The data is for the southwest monitoring well (MW-SW) where the highest concentrations of gasoline components were detected.  Similar results were seen at the other wells although they were not as highly contaminated.  The changes in MtBE and to a lesser extent BTEX concentrations are quite good.  The Total Petroleum Hydrocarbons (TPH) were less impacted by the in situ oxidation process.  This may be due to the incomplete oxidation of some hydrocarbons or an artifact of using the groundwater, in which the bulk of TPH has a poor solubility, as the primary indicator of treatment.  The results suggest that MtBE and BTEX are “better” chemical targets for Fenton’s reagent oxidation than the moderate-sized linear alkanes and isoalkanes and other components measured as TPH in gasoline.  No monitoring of MtBE or BTEX intermediates was done to determine if they were produced or completely oxidized.  Experience with drinking water suggests that the intermediates would be present at much lower concentrations than the MtBE (Liang, et al).  In any case, in this type of setting, with the large treatment dosage, it would seem that these intermediates would be rapidly oxidized, or subsequently naturally attenuated because they are partially oxidized, making them more susceptible to biological metabolism.

Conclusions

In situ chemical oxidation of MtBE gasoline releases was an effective mechanism for this localized, highly concentrated release.  The process was cost-effective for this small groundwater release and was done with minimal site disturbance and minimal business disruption.  An understanding of the possible underground structures is essential and consideration should be given to the effect of the oxidant system on underground structures.  The initial results for this site suggest that MtBE and BTEX compounds might be preferentially oxidized.  Evaluation of a rebound effect has not yet been tested at this site.

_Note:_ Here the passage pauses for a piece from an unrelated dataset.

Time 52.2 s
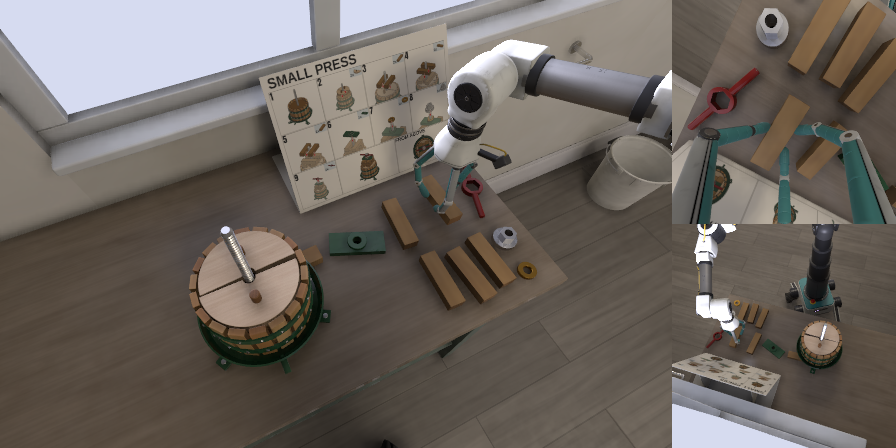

There are a variety of processes for introducing in situ oxidants, including injection of liquids under pressure and through installed wells.  Existing wells can also be used but may not provide the coverage for efficient oxidation of the contaminated area.  The use of lance injections, while somewhat messy, allows cost-effective injection of the oxidants at numerous locations, if needed.  This process demonstrated another efficient remediation technique in the arsenal for MtBE and gasoline releases.  The effectiveness of this process for a compact area emphasizes the need to monitor and detect leaks early so that the area to be treated is small, maximizing the range of economical techniques to select from for remediation.  In addition this site is representative of the size and type of sites most commonly remediated by the gasoline marketing industry.

REFERENCES

Koenigsberg, S.S. and R.D. Norris. 1999. Accelerated Bioremediation Using Slow Release Compounds: Selected Battelle Conference Papers: 1993-1999.

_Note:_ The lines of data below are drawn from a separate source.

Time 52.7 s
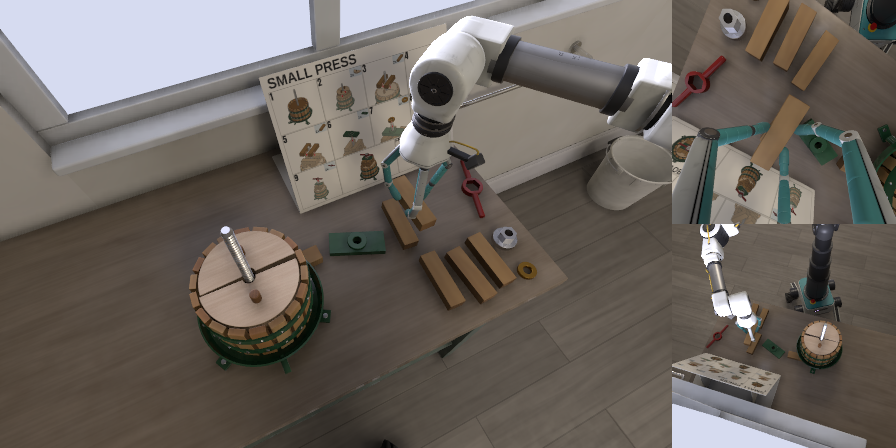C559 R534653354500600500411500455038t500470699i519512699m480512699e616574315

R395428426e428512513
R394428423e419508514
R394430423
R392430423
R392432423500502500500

Liang, S., Yates, R.S., Palencia, L.S., and Bruno, J.M., 1999, Oxidation of methyl tertiary-butyl ether (MTBE) by Ozone and Peroxone and Identification of By-products, American Water Works Association Annual Conference Proceedings, Chicago, Illinois, June 20-24, 1999.

John Leethem is a senior project manager with URS Corporation in Houston, Texas specializing in advanced in situ remediation technologies.